Its effect is to extend the retirement age of the Chief Justice, Deputy Chief Justice, and judges of the Constitutional and Supreme Court as will be dealt with in due course.
Section 328 of the Constitution 2013 reads as follows:
“(1) In this section —
'Constitutional Bill' means a Bill that seeks to amend this Constitution;
'Term-limit provision' means a provision of this Constitution which limits the length of time that a person may hold or occupy a public office.
(2) An Act of Parliament that amends this Constitution must do so in express terms.
(3) A Constitutional Bill may not be presented in the Senate or the National Assembly in terms of section 131 unless the Speaker has given at least 90 days notice in the Gazette of the precise terms of the Bill.
(4) Immediately after the Speaker has given notice of a Constitutional Bill, in terms of subsection (3), Parliament must invite members of the public to express their views on the proposed Bill in public meetings, and through written submissions, and must convene meetings and provide facilities to enable the public to do so.
(5) A Constitutional Bill must be passed, at its last reading in the National Assembly and the Senate, by the affirmative votes of two thirds of the membership of each House.
(6) Where a Constitutional Bill seeks to amend any provision of Chapter 4 or Chapter 16 —
(a) Within 3 months after it has been passed by the National Assembly and the Senate in accordance with subsection (5), it must be submitted to a national referendum; and
(b) If it is approved by a majority of the voters voting at the referendum, the Speaker of the National Assembly must cause it to be submitted without delay to the President, who must assent to and sign it forthwith.
(7) Notwithstanding any other provision of this section, an amendment to a term-limit provision, the effect of which is to extend the length of time that a person may hold or occupy any public office, does not apply in relation to any person who held or occupied that office, or an equivalent office, at any time before the amendment.
(8) Subsections (6) and (7) must not both be amended in the same Constitutional Bill nor may amendments to both those subsections be put to the people in the same referendum.
(9) This section may be amended only by following the procedures set out in subsections (3), (4), (5) and (6) as if this section were contained in Chapter 4.

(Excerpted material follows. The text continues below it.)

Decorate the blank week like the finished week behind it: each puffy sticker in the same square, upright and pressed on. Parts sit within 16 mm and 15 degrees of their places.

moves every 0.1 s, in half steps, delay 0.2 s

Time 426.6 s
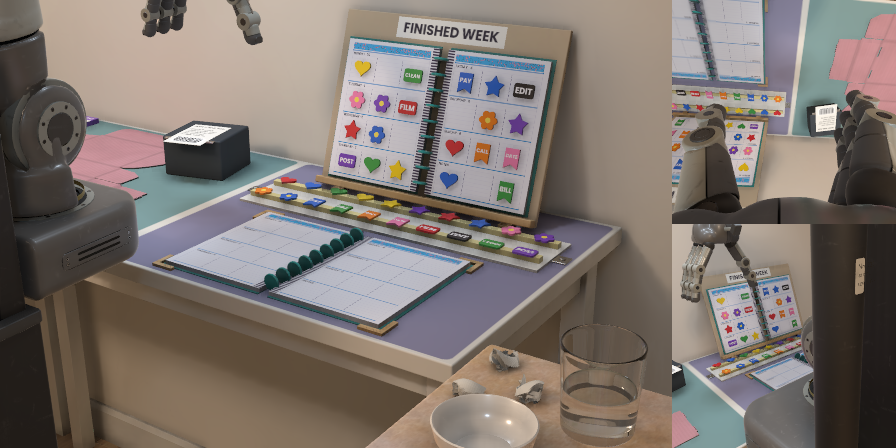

(10) When a Constitutional Bill is presented to the President for assent and signature, it must be accompanied by —
(a) A certificate from the Speaker, that, at its final vote in the National Assembly, the Bill received the affirmative votes of at least two-thirds of the membership of the Assembly; and
(b) A certificate from the President of the Senate, that, at its final vote in the Senate, the Bill received the affirmative votes of at least two thirds of the membership of the Senate.”
We draw particular attention to the provisions of section 328(7) of the Constitution because this matter revolves around its relationship with section 186 of the Constitution, and the effect of that relationship on the tenure of office of the Honourable Justice Luke Malaba and the other judges who are cited as respondents in Case No. HC2128/21.
The Applicants and Respondents Contentions
The applicants case is summarized in paragraphs 61-65 of the founding affidavit in HC2128/21 and paragraphs 17-21 of the founding affidavit in HC2166/21.
It is that the second respondent and the other persons cited who occupy the offices of judges of the Constitutional Court and Supreme Court cannot remain in office beyond the age of 70 years notwithstanding the provisions of section 186 of the Constitution as substituted by the Constitution of Zimbabwe Amendment (No.2) Act 2021.
The essence of the respondents case is that section 186 of the Constitution did not affect the term-limit or tenure of the judges of the Constitutional and Supreme Courts, and is therefore not affected by the provisions of section 328(7) of the Constitution.
ln other words, what has to be decided in casu is whether the 2nd to 18th respondents retire upon reaching the age of 70 years or are entitled to elect to continue in office for an additional five years until they reach the age of 75 years.
This issue can only be resolved by interpretation of sections 186 and 328(7) of the Constitution.
It is important to give an overview of the principles of interpretation which apply to constitutional provisions in general insofar as these have a bearing on how these two sections should be understood.
The Approach to Constitutional Interpretation
According to IAIN CURRIE & JOHAN de WAAL 'The Bill of Rights Handbook' 6th ed…., "Constitutional interpretation is the process of determining the meaning of a constitutional provision."
Thus, interpreting a Constitution entails giving "meaning" which we understand in its wide sense, to the provisions of a Constitution. An interpretation that does not give effect to the purpose of the provision does not give meaning to it; see Judicial Service Commission v Zibani & Others SC68-17; 2017 (2) ZLR 114.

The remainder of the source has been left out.